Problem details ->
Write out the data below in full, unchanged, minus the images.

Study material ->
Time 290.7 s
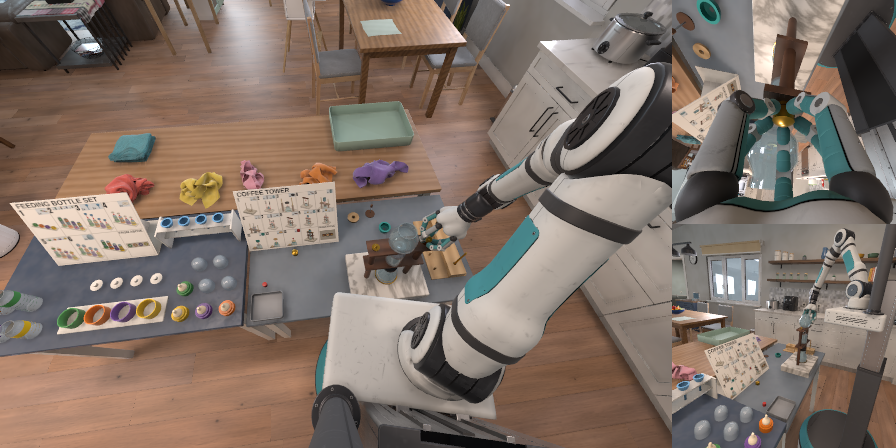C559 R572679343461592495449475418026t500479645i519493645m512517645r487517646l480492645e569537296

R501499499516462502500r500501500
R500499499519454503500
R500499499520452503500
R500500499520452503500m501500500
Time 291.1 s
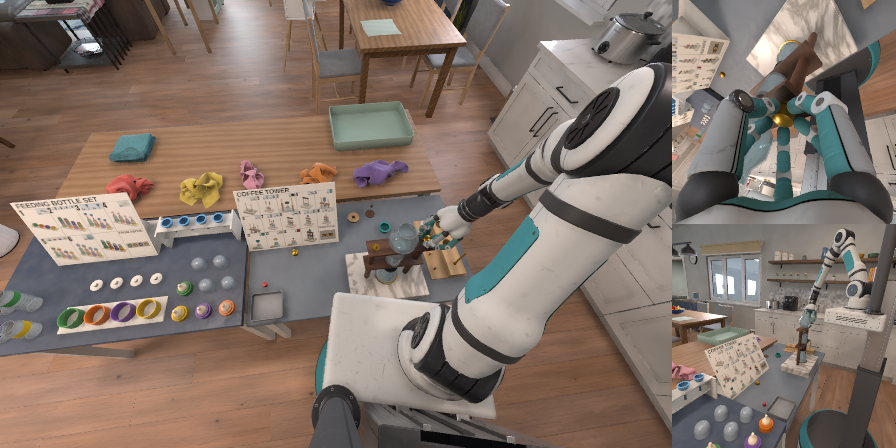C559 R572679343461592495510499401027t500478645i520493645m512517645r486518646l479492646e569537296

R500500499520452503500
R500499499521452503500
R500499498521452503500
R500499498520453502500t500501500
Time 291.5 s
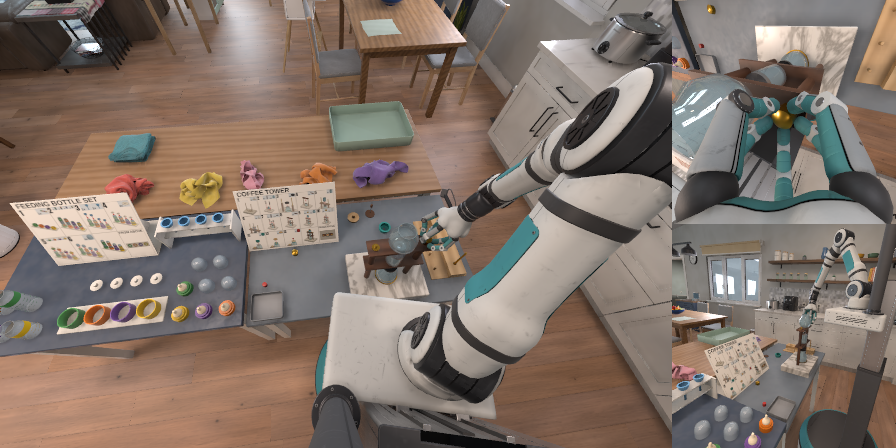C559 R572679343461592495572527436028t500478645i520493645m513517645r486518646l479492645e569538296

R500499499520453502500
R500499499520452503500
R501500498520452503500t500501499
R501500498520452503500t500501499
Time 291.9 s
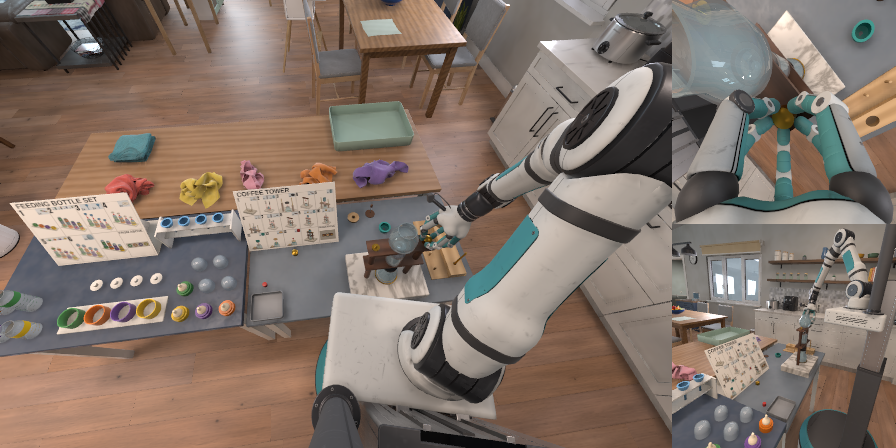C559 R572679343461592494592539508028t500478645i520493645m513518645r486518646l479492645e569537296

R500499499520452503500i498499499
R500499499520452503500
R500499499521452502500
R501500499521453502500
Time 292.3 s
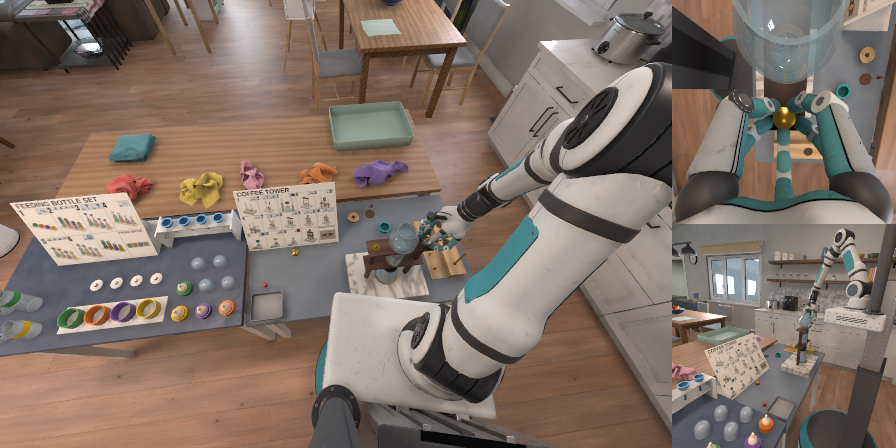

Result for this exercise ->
Time 290.7 s
C559 R572679343461592495449475418026t500479645i519493645m512517645r487517646l480492645e569537296

R501499499516462502500r500501500
R500499499519454503500
R500499499520452503500
R500500499520452503500m501500500
Time 291.1 s
C559 R572679343461592495510499401027t500478645i520493645m512517645r486518646l479492646e569537296

R500500499520452503500
R500499499521452503500
R500499498521452503500
R500499498520453502500t500501500
Time 291.5 s
C559 R572679343461592495572527436028t500478645i520493645m513517645r486518646l479492645e569538296

R500499499520453502500
R500499499520452503500
R501500498520452503500t500501499
R501500498520452503500t500501499
Time 291.9 s
C559 R572679343461592494592539508028t500478645i520493645m513518645r486518646l479492645e569537296

R500499499520452503500i498499499
R500499499520452503500
R500499499521452502500
R501500499521453502500
Time 292.3 s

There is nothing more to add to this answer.